Following multiple studies that show increased breast cancer incidence in industrialized and urban areas, some researchers are examining whether air pollution plays a role. A recent study found a potential association between exposure to polycyclic aromatic hydrocarbons — air pollutants found in car exhaust and soot, for instance — and female breast cancer incidence in the northeastern and southeastern U.S., based on data that spans from 2000 to 2012. The more industrialized Northeast had significantly higher rates of breast cancer incidence.
Researchers are investigating other chemicals as well. Rachel Morello-Frosch of the UC Berkeley School of Public Health is leading a study that compares blood and urine samples from female firefighters and women working in other sectors, focusing not only on PAHs but also per- and polyfluoroalkyl substances found in firefighting foam and flame retardants, which animal studies have linked to breast cancer. A University of Southern California study is looking at Vietnamese-American nail salon workers, who are exposed to chemicals that could disrupt the endocrine system, which is suspected to raise breast cancer risk.
As for racism and other psychological stressors in the environment, a study published online in Cancer Causes & Control last December showed an association between being born in a state that had enacted pro-segregation Jim Crow laws and increased odds of estrogen receptor–negative breast cancer in Black, but not white, women. Meanwhile, preliminary results from a Medical College of Wisconsin research project found that racial bias in mortgage lending is associated with higher incidences of harder-to-treat forms of breast cancer, including triple-negative breast cancer.
To be sure, we’re all exposed to a complex matrix of stressors, which makes it difficult to disentangle the ones that may influence breast cancer. Identifying the biological markers of damage from chemicals in humans is also challenging, says Silent Spring Institute’s Brody. Plus, most research, some funded by drug companies, is aimed at developing treatments, not prevention. As of July 3, out of 1,007 independent research projects on breast cancer in the International Cancer Research Partnership database, 441 focus on treatment and just 43 on exogenous, or external, factors in the origin and cause of the disease.

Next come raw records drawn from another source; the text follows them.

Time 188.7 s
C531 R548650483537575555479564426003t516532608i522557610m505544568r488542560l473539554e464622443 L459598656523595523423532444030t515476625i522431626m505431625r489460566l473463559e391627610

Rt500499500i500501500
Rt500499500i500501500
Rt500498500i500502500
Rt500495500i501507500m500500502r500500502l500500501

Venticinque feels “grim” about the future of research on environmental risk factors, especially since one of President Donald Trump’s campaign promises was to dismantle the Environmental Protection Agency. Still, she feels compelled to continue her advocacy work. Cathie Ragovin, 72, a psychiatrist who was diagnosed and treated for breast cancer 30 years ago and was part of the founding of Silent Spring, notes that medical research is oriented mainly toward diagnosis and treatment, but that prevention should be a priority too. In 2010, the National Institutes of Health estimated that medical costs associated with breast cancer would hit $16.5 billion by 2020. “The cost to families, children and the economy in general is unsustainable,” Ragovin says. “I think once that becomes clear, there will have to be a focus on what is in the environment.”